Observations using NASA’s James Webb Space Telescope reveal a stable, gas-rich environment around such stars, raising intriguing possibilities for extended planet formation. This could have major implications for our understanding of planetary evolution and the potential for life beyond Earth, particularly in systems like TRAPPIST-1, where planets may have had extra time to form in habitable zones.
Snapshots of the Universe’s Planetary Nurseries
If the universe had a photo album, it would likely feature images of swirling disks of gas and dust — planetary nurseries forming around young stars. These planet-forming disks are thought to be a common but short-lived stage in the life of most young stars, supplying the raw materials needed to build planets.

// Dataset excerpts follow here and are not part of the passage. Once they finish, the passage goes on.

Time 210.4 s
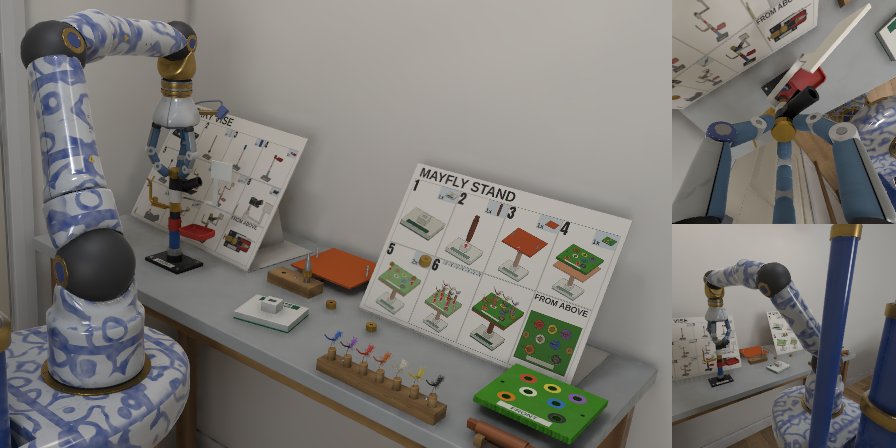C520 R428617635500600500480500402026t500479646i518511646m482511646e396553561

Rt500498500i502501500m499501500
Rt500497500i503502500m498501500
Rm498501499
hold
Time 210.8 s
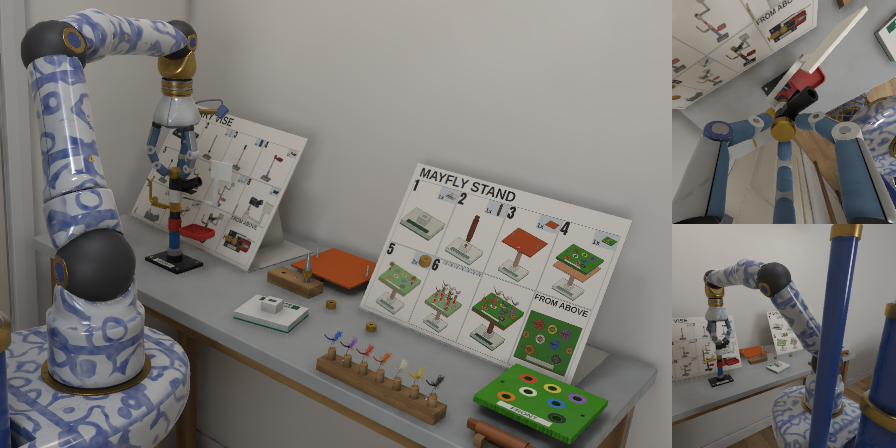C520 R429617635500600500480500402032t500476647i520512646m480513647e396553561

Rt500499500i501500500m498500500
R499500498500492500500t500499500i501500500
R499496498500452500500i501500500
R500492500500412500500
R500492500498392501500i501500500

Typically, these disks last about 10 million years before dispersing, a brief existence in cosmic terms. However, researchers at the University of Arizona have made a surprising discovery: some disks can persist far longer than expected. Their findings show that around very small stars, just one-tenth the mass of the Sun or less, these disks can survive much longer than previously thought.
Breaking the Limits: A 30-Million-Year-Old Disk
In a study published in the Astrophysical Letters Journal, a team led by Feng Long from the University of Arizona’s Lunar and Planetary Laboratory detailed the observation of a 30-million-year-old protoplanetary disk—three times older than what scientists typically expect. Using NASA’s James Webb Space Telescope, they conducted the first detailed chemical analysis of a long-lived disk, offering new clues about planet formation and the potential for habitable worlds beyond our solar system.

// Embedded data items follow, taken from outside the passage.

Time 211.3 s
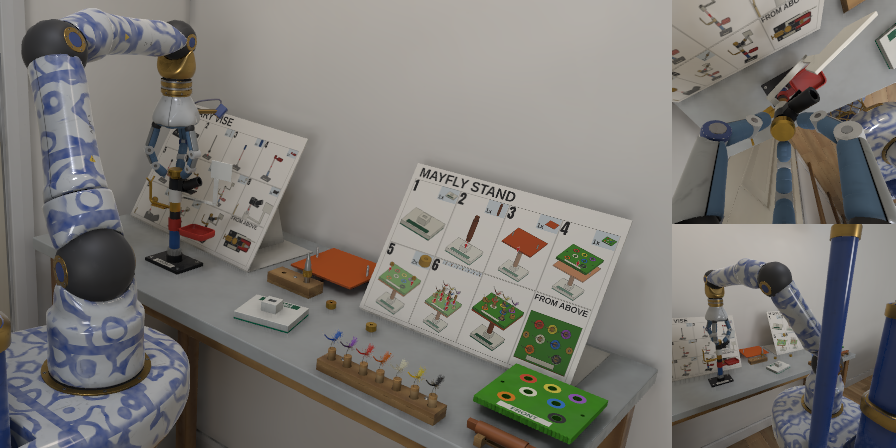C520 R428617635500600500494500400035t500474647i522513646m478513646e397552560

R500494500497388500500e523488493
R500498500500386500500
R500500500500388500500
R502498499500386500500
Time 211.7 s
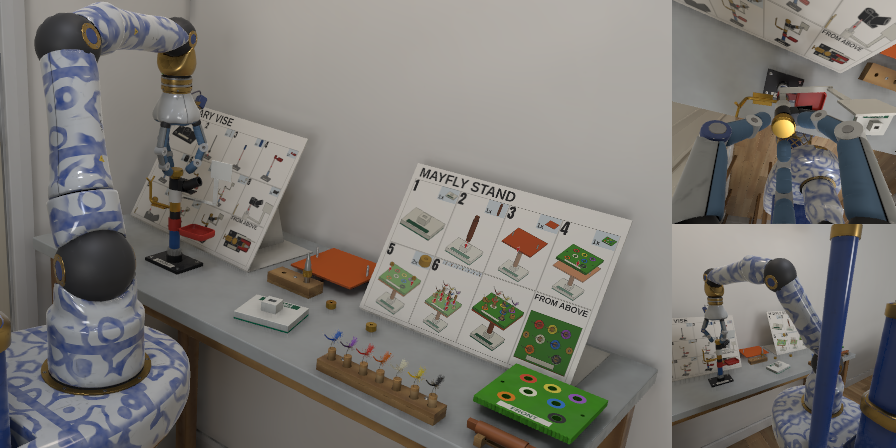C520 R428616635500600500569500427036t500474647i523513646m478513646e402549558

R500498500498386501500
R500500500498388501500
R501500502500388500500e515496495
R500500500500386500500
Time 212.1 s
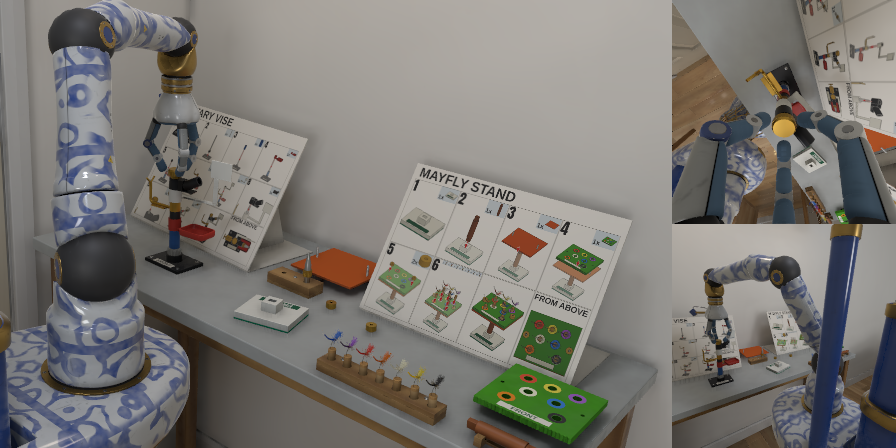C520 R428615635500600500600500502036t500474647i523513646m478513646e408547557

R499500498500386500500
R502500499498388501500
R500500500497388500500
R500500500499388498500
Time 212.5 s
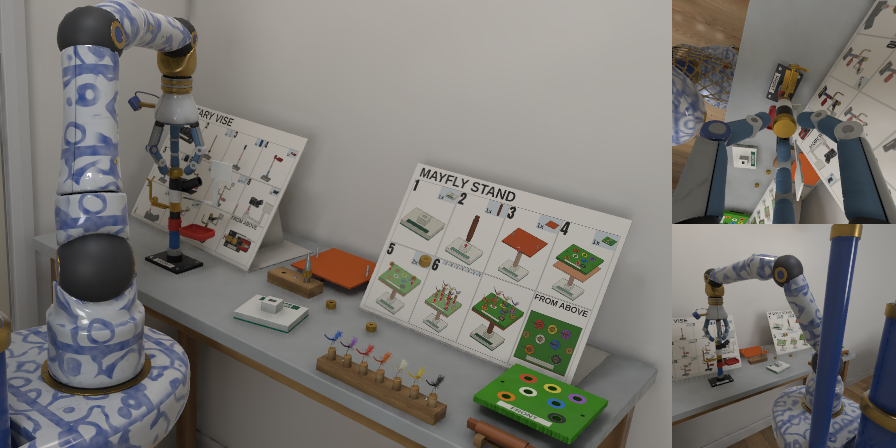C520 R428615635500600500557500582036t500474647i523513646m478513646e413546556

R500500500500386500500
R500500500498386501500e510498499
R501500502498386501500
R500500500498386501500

“In a sense, protoplanetary disks provide us with baby pictures of planetary systems, including a glimpse of what our solar system may have looked like in its infancy,” said Long, the paper’s lead author and a Sagan Fellow with the Lunar and Planetary Laboratory.
How Stars Control the Lifespan of Their Disks
As long as the star has a certain mass, high-energy radiation from the young star blows the gas and dust out of the disk, and it can no longer serve as raw material to build planets, Long explained.
The team observed a star with the official designation WISE J044634.16–262756.1B – more conveniently known as J0446B – located in the constellation Columba (Latin for “dove”) about 267 light-years from Earth. The researchers found that its planet-forming disk has lasted about three times longer than expected.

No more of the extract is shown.